Die „großen Familien“, die bei Paul Arnsberg genannt und gewürdigt werden, konnten meistens über mehrere Generationen ihre führende Stellung halten. Für die Geschichte und das Selbstverständnis dieser Familien sind im Zusammenhang mit ihrem gesellschaftlichen Aufstieg einige Charakteristika hervorzuheben. An erster Stelle steht zunehmende Assimilation, nicht zuletzt auch in religiöser Hinsicht, mit ihrem sozialen Umfeld. Bei vielen Familien wurde die Entfernung vom jüdischen religiösen Ausgangspunkt umso größer, je „selbstverständlicher“ die soziale, kulturelle und/oder ökonomische Integration in die „christlich“ -deutsche Gesellschaft gelang. Viele Juden begannen, ihren eigenen Weg im Verlassen der jüdischen Glaubensgemeinschaft als eine Zukunftslösung für das Zusammenleben von Deutschen und Juden zu erblicken. Eindrücklich lässt sich für das jüdische Bürgertum Kassels die „Ausdifferenzierung“ vom ökonomisch aufgestiegenen Bürgertum zum bildungsbürgerlichen Engagement hin zeigen. Fast alle herausragenden Denker in Wissenschaft und Kunst entstammten dem ökonomisch erfolgreichen Kasseler Bürgertum. Zu einem erfolgreichen Lebenslauf gehörte auch die entsprechende Mitteilung an die Nachwelt, sei es in Form von Stiftungen, Schenkungen oder Jubiläumsschriften. Diese dienten keineswegs ausschließlich oder überhaupt der Selbstdarstellung, sondern waren in fast allen uns bekannten Formen von sozialen Motiven, vom Gedanken der Wohltätigkeit gegenüber den ärmeren Mitbürgern begleitet. Freilich war damit auch das Privileg gegeben, jüdische Geschichtsschreibung mitzuprägen, was den weniger vermögenden Mittelschichten (z. B. Handwerkern und Ladenbesitzern, Inhabern kleinerer Geschäfte oder Kleinbetriebe) oder den jüdischen Arbeitern und Arbeiterinnen in der Stadt nicht möglich war; diese haben daher keine beredten Zeugnisse ihrer Tätigkeit hinterlassen. Schließlich fällt auf, dass im jüdischen Stadtbürgertum in staatlichen, ökonomischen und kulturellen Fragen ein ausgeprägt liberales Selbstverständnis und Wirken vorherrschte. Liberalität scheint nicht zuletzt auch in politischen Fragen unter den jüdischen Kasseler Bürgern ein einigendes Band gewesen zu sein, wobei das Spektrum nach links und rechts weit ausgemessen wurde.
[Gleichwohl ist nicht bekannt geworden, dass aus diesen Familien jemand zu ausgesprochen anti-liberalen politischen Parteien und Bewegungen wechselte.]

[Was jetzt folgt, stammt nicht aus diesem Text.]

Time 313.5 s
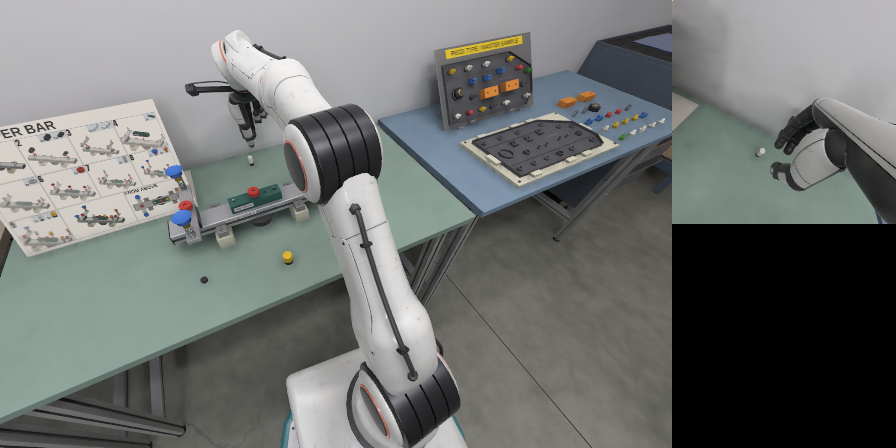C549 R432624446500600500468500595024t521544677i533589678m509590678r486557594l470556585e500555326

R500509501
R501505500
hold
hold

Diesem Kasseler Reformjudentum – und nur diesen Aspekt möchte ich heute verdeutlichen – verdankt die Stadt – kulturell, wirtschaftlich und politisch – bedeutende Beiträge und viele Bereicherungen des kulturellen Lebens. 

Ich könnte sehr, sehr viele Namen der Persönlichkeiten nennen, die für unsere Stadt etwas getan haben, die Teil der Stadtgesellschaft waren – auch wenn ihnen entsprechender Dank nicht zuteil geworden ist. Den Religionsphilosophen Franz Rosenzweig könnte ich nennen, den Künstler Alexander Fiorino, ebenso den Schriftsteller Salomon Mosenthal, Paul Julius von Reuter, Ludwig Horwitz mit seinen Beiträgen in der Jüdischen Wochenzeitung, und viele andere...

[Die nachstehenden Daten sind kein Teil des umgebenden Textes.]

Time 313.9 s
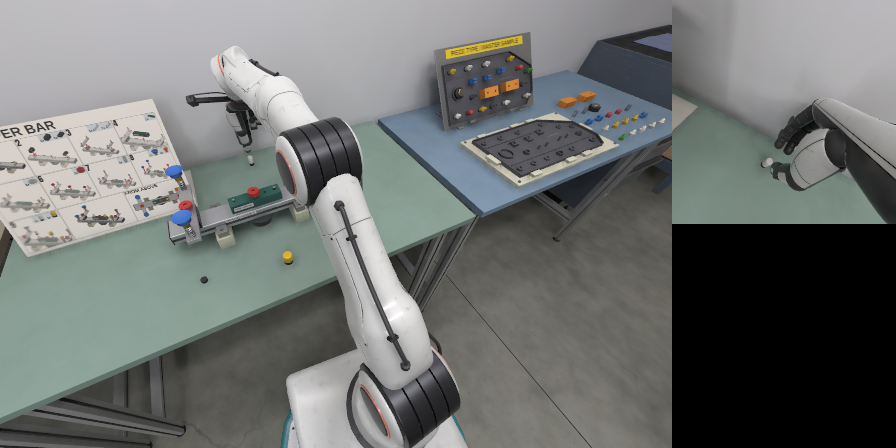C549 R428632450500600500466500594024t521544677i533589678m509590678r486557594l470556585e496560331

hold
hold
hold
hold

Ich beschränke mich auf zwei Persönlichkeiten und auf die Familie Gotthelft:

  Die Familie Gotthelft

Ein gutes Beispiel für gelebte Liberalität in Kultur und Gesellschaft stellt die Familie Gotthelft dar. Sie hatte sich diesen Nachnamen dem französischen Dekret von 1807 folgend gegeben. Sie entstammte lippe-detmoldischen Schutzjuden, deren einer Zweig sich seit Ende des 18. Jahrhunderts in Kassel niederließ. [Sie war in Geld- und Handelsgeschäften tätig, die mäßig gingen.] Sozialgeschichtlich von Bedeutung ist die Tatsache, dass die beiden Brüder Adolph und Carl für die 1841 gegründete Druckerei eine qualifizierte handwerkliche Fachausbildung als Schriftsetzer aufweisen konnten. Als Pioniere einer modernen Tageszeitung in Kassel entfalteten die beiden Brüder eine unermüdliche Aktivität, um den Kreis der Leserschaft zu verbreitern. Das „Casseler Tageblatt“ wurde eine vielgelesene Tageszeitung in der Stadt, die ab dem Jahre 1900 täglich in zwei Ausgaben bei einer Auflage von 21000 Exemplaren erschien. In der Weimarer Republik setzte sich dieser Aufschwung nicht fort: Der Anzeigenteil verringerte sich, wobei nationalsozialistische Boykottpropaganda gegen diese „in jüdischem Besitz“ befindliche Tageszeitung bereits mitgespielt haben mag: Am 30. 9. 1932 erschien die letzte Ausgabe dieser Zeitung.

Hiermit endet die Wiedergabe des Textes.